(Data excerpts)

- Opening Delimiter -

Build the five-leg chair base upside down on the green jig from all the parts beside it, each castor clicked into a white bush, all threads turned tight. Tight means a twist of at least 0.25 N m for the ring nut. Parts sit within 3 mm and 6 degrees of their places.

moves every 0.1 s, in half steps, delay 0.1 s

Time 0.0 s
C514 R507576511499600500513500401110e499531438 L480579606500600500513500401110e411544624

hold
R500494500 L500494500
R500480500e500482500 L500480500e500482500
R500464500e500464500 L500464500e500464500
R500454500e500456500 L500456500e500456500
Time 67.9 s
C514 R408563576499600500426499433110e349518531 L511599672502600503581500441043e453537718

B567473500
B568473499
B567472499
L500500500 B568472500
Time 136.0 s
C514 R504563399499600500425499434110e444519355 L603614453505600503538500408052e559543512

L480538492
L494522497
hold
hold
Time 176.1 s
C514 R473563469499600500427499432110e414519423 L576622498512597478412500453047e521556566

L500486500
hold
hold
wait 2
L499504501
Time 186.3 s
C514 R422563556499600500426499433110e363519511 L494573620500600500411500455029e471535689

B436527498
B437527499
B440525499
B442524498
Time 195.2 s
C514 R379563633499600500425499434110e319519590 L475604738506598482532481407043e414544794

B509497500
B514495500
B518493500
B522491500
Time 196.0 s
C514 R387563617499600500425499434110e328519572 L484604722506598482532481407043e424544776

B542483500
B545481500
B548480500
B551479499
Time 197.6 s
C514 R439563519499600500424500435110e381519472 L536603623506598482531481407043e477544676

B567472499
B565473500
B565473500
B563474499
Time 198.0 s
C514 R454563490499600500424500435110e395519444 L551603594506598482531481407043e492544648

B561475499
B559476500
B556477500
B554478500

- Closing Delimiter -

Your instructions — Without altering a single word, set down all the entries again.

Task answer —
Build the five-leg chair base upside down on the green jig from all the parts beside it, each castor clicked into a white bush, all threads turned tight. Tight means a twist of at least 0.25 N m for the ring nut. Parts sit within 3 mm and 6 degrees of their places.

moves every 0.1 s, in half steps, delay 0.1 s

Time 0.0 s
C514 R507576511499600500513500401110e499531438 L480579606500600500513500401110e411544624

hold
R500494500 L500494500
R500480500e500482500 L500480500e500482500
R500464500e500464500 L500464500e500464500
R500454500e500456500 L500456500e500456500
Time 67.9 s
C514 R408563576499600500426499433110e349518531 L511599672502600503581500441043e453537718

B567473500
B568473499
B567472499
L500500500 B568472500
Time 136.0 s
C514 R504563399499600500425499434110e444519355 L603614453505600503538500408052e559543512

L480538492
L494522497
hold
hold
Time 176.1 s
C514 R473563469499600500427499432110e414519423 L576622498512597478412500453047e521556566

L500486500
hold
hold
wait 2
L499504501
Time 186.3 s
C514 R422563556499600500426499433110e363519511 L494573620500600500411500455029e471535689

B436527498
B437527499
B440525499
B442524498
Time 195.2 s
C514 R379563633499600500425499434110e319519590 L475604738506598482532481407043e414544794

B509497500
B514495500
B518493500
B522491500
Time 196.0 s
C514 R387563617499600500425499434110e328519572 L484604722506598482532481407043e424544776

B542483500
B545481500
B548480500
B551479499
Time 197.6 s
C514 R439563519499600500424500435110e381519472 L536603623506598482531481407043e477544676

B567472499
B565473500
B565473500
B563474499
Time 198.0 s
C514 R454563490499600500424500435110e395519444 L551603594506598482531481407043e492544648

B561475499
B559476500
B556477500
B554478500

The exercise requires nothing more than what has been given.